En este punto es bueno recordar que a fecha de 23 de marzo mientras que España ha administrado una dosis al 8,8 por ciento de su población, Israel lo ha hecho al 60%, Reino Unido la ha administrado al 40% de sus habitantes, Emiratos Árabes Unidos al 35%, Chile al 30% y Baréin y Estados Unidos al 24%. Esto quiere decir obviamente que la disponibilidad de vacunas es asimétrica, que la gestión de compra de vacunas en la Unión Europea no es lo eficiente que es en otros países y que desde luego la administración es más ágil y no presenta tanto debate a veces de tintes epistemológicos.
Y a todas estas, con la llegada de la Semana Santa vemos como nuestras calles y plazas se llenan de turistas provenientes de diferentes países, mientras que nosotros no podemos salir del contorno perimetral de nuestra comunidad autónoma, un nuevo motivo sobre el que poner el acento de nuestra contrariedad y por qué no frustración.
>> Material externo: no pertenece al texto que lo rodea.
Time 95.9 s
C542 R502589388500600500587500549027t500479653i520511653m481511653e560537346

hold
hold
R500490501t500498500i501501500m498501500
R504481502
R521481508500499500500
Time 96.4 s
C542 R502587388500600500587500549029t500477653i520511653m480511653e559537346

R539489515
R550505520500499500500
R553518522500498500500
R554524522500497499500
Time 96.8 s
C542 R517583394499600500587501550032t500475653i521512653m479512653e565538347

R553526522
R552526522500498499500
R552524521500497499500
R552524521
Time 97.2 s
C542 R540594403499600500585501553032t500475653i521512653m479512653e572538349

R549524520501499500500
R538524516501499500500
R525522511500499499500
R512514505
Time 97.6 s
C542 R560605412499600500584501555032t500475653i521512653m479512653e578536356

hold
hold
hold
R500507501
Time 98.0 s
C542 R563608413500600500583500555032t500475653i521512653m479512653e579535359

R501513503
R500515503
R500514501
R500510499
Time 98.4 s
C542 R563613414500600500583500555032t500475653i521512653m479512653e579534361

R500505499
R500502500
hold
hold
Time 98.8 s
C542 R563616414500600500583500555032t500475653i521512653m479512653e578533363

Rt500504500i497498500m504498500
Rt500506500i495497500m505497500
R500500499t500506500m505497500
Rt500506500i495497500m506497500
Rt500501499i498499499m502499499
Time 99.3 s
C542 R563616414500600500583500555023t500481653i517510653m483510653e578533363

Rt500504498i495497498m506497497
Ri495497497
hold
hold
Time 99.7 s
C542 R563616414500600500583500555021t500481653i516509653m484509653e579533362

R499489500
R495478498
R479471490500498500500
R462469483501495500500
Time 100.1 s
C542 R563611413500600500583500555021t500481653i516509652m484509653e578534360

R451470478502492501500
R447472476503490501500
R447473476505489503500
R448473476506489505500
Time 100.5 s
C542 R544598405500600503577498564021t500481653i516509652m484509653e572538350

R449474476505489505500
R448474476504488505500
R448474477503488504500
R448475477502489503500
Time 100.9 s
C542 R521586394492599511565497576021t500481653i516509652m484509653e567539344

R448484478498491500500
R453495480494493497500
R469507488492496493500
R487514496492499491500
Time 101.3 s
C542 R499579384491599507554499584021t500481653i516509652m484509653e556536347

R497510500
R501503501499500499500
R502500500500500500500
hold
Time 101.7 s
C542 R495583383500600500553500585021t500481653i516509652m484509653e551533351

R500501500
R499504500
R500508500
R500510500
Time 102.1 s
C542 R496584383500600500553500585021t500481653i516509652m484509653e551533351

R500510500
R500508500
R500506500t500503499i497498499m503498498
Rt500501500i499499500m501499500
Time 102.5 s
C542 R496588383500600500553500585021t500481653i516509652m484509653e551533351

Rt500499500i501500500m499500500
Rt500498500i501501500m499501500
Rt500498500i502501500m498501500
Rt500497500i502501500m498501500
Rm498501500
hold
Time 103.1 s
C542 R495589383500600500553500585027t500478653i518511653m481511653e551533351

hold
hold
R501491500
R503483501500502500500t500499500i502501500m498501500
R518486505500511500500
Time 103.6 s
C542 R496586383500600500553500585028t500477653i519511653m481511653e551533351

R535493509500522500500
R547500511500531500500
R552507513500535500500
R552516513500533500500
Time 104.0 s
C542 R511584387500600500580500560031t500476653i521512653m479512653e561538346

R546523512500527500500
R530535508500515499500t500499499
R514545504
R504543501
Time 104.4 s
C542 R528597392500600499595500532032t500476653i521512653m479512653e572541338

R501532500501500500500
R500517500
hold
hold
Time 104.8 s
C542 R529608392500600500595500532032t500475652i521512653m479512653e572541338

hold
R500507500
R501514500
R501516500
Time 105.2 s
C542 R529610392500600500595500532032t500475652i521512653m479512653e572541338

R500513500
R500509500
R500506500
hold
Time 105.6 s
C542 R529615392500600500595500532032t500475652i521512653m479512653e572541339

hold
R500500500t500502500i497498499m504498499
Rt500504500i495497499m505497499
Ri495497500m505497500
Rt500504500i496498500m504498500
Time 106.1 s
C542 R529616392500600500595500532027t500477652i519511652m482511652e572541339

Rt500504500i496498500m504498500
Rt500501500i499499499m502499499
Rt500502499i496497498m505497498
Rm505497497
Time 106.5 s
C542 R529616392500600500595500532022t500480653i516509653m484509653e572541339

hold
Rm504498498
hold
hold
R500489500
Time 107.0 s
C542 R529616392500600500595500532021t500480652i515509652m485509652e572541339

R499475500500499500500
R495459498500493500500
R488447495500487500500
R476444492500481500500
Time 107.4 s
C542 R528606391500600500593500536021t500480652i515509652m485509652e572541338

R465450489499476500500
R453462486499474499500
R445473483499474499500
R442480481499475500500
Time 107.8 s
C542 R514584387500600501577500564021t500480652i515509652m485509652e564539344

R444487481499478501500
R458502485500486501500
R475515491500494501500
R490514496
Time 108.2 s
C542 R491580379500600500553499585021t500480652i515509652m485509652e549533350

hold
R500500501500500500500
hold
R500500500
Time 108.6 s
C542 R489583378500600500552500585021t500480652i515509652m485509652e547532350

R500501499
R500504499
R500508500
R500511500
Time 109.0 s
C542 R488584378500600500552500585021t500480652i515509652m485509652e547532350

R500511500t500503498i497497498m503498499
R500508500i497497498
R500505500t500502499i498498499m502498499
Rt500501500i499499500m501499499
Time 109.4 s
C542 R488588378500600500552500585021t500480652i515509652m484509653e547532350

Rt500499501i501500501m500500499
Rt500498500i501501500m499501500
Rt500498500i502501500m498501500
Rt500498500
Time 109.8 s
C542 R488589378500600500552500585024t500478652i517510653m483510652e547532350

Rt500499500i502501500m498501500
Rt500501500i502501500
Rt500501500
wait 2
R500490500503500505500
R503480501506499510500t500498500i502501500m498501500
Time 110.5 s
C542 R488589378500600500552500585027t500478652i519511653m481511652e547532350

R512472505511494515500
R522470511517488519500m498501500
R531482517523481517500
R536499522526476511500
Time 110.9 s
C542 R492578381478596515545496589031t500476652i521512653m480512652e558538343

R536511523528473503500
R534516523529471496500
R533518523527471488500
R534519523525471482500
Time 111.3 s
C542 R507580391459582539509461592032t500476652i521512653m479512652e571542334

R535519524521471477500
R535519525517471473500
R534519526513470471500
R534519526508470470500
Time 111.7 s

Al final y por no extenderme, la consecuencia de todo este cúmulo de vivencias es que la fatiga pandémica está haciendo cada vez una mayor mella y está teniendo un mayor impacto en nuestra sociedad. El hartazgo es incremental porque no se vislumbra el futuro con la ilusión y la esperanza que precisamos, y ante este decaimiento progresivo aderezado por la crispación política que presenciamos a diario y las perspectivas poco halagüeñas de nuestra economía y del empleo, tan solo nos queda esperar que los peores vaticinios de los analistas propios y foráneos no se cumplan, y que entre todos podamos remontar esta situación y salir de este callejón en el que nos vemos inmersos por tantos errores e incongruencias cometidas en la gestión de esta pandemia.
Dejar un legado de sostenibilidad a las generaciones futuras es fundamental y en ese sentido hemos de procurar mejorar entre todos este galimatías sanitario, económico, social y político en el que nos encontramos inmersos. Si esperamos que otros nos saquen de este infierno estamos apañados, nos tendremos que sacar nosotros mismos las castañas del fuego y no apostar todo y exclusivamente a la carta de unos fondos de recuperación que llegarán cuando lleguen y en las condiciones que lleguen, y se repartirán como se repartan, estaremos atentos a los criterios de adjudicación y a las propias asignaciones en sí.
Importantes estas ayudas, sí, mucho, claves probablemente, pero creo que tan relevante o más es, que como sociedad reaccionemos como siempre lo hemos sabido hacer y nos sobrepongamos a esta catástrofe con el esfuerzo propio, y lo que pueda venir en forma de ayudas exteriores o subvenciones bienvenido y muy bien recibido será.